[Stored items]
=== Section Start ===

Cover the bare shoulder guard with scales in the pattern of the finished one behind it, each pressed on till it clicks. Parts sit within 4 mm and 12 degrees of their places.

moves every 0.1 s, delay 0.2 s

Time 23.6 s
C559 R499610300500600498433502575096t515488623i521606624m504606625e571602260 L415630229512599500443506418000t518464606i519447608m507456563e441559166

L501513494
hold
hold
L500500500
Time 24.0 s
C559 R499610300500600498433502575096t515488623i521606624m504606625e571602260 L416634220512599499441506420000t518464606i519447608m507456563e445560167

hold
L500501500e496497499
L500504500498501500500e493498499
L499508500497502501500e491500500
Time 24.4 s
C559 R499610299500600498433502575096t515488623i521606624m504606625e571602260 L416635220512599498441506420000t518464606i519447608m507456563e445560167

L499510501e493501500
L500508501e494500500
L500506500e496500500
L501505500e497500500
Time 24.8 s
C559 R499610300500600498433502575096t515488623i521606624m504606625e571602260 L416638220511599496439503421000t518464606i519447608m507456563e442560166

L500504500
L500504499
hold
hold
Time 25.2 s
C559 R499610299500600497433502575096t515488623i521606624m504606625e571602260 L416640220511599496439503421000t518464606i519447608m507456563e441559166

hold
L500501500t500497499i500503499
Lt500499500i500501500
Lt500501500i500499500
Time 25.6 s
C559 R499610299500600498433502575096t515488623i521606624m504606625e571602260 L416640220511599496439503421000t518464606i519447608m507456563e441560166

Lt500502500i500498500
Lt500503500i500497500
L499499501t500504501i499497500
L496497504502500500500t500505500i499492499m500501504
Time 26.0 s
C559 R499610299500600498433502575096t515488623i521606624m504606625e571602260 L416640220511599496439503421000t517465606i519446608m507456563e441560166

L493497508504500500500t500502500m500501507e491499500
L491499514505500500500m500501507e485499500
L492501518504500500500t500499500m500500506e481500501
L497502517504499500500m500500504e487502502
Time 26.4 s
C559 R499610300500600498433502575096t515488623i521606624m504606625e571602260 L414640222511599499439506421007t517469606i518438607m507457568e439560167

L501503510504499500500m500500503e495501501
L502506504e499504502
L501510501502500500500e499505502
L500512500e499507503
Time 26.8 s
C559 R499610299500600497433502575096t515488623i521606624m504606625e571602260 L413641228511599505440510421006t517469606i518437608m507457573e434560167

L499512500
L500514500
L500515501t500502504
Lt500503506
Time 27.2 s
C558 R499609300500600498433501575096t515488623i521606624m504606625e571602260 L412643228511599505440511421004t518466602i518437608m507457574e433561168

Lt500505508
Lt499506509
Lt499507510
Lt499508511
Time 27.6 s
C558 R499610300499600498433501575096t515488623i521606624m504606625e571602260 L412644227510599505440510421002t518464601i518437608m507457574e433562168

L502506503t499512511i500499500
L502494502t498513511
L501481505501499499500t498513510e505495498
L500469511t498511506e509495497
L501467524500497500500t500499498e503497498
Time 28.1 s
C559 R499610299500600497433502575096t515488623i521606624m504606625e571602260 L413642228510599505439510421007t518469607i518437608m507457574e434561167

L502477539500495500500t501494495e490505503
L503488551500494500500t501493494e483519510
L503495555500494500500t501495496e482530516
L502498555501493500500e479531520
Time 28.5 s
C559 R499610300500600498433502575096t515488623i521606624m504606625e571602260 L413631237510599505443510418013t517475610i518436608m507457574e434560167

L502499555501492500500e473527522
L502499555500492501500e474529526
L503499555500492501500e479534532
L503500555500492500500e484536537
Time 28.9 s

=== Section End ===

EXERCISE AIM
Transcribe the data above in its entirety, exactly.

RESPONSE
Cover the bare shoulder guard with scales in the pattern of the finished one behind it, each pressed on till it clicks. Parts sit within 4 mm and 12 degrees of their places.

moves every 0.1 s, delay 0.2 s

Time 23.6 s
C559 R499610300500600498433502575096t515488623i521606624m504606625e571602260 L415630229512599500443506418000t518464606i519447608m507456563e441559166

L501513494
hold
hold
L500500500
Time 24.0 s
C559 R499610300500600498433502575096t515488623i521606624m504606625e571602260 L416634220512599499441506420000t518464606i519447608m507456563e445560167

hold
L500501500e496497499
L500504500498501500500e493498499
L499508500497502501500e491500500
Time 24.4 s
C559 R499610299500600498433502575096t515488623i521606624m504606625e571602260 L416635220512599498441506420000t518464606i519447608m507456563e445560167

L499510501e493501500
L500508501e494500500
L500506500e496500500
L501505500e497500500
Time 24.8 s
C559 R499610300500600498433502575096t515488623i521606624m504606625e571602260 L416638220511599496439503421000t518464606i519447608m507456563e442560166

L500504500
L500504499
hold
hold
Time 25.2 s
C559 R499610299500600497433502575096t515488623i521606624m504606625e571602260 L416640220511599496439503421000t518464606i519447608m507456563e441559166

hold
L500501500t500497499i500503499
Lt500499500i500501500
Lt500501500i500499500
Time 25.6 s
C559 R499610299500600498433502575096t515488623i521606624m504606625e571602260 L416640220511599496439503421000t518464606i519447608m507456563e441560166

Lt500502500i500498500
Lt500503500i500497500
L499499501t500504501i499497500
L496497504502500500500t500505500i499492499m500501504
Time 26.0 s
C559 R499610299500600498433502575096t515488623i521606624m504606625e571602260 L416640220511599496439503421000t517465606i519446608m507456563e441560166

L493497508504500500500t500502500m500501507e491499500
L491499514505500500500m500501507e485499500
L492501518504500500500t500499500m500500506e481500501
L497502517504499500500m500500504e487502502
Time 26.4 s
C559 R499610300500600498433502575096t515488623i521606624m504606625e571602260 L414640222511599499439506421007t517469606i518438607m507457568e439560167

L501503510504499500500m500500503e495501501
L502506504e499504502
L501510501502500500500e499505502
L500512500e499507503
Time 26.8 s
C559 R499610299500600497433502575096t515488623i521606624m504606625e571602260 L413641228511599505440510421006t517469606i518437608m507457573e434560167

L499512500
L500514500
L500515501t500502504
Lt500503506
Time 27.2 s
C558 R499609300500600498433501575096t515488623i521606624m504606625e571602260 L412643228511599505440511421004t518466602i518437608m507457574e433561168

Lt500505508
Lt499506509
Lt499507510
Lt499508511
Time 27.6 s
C558 R499610300499600498433501575096t515488623i521606624m504606625e571602260 L412644227510599505440510421002t518464601i518437608m507457574e433562168

L502506503t499512511i500499500
L502494502t498513511
L501481505501499499500t498513510e505495498
L500469511t498511506e509495497
L501467524500497500500t500499498e503497498
Time 28.1 s
C559 R499610299500600497433502575096t515488623i521606624m504606625e571602260 L413642228510599505439510421007t518469607i518437608m507457574e434561167

L502477539500495500500t501494495e490505503
L503488551500494500500t501493494e483519510
L503495555500494500500t501495496e482530516
L502498555501493500500e479531520
Time 28.5 s
C559 R499610300500600498433502575096t515488623i521606624m504606625e571602260 L413631237510599505443510418013t517475610i518436608m507457574e434560167

L502499555501492500500e473527522
L502499555500492501500e474529526
L503499555500492501500e479534532
L503500555500492500500e484536537
Time 28.9 s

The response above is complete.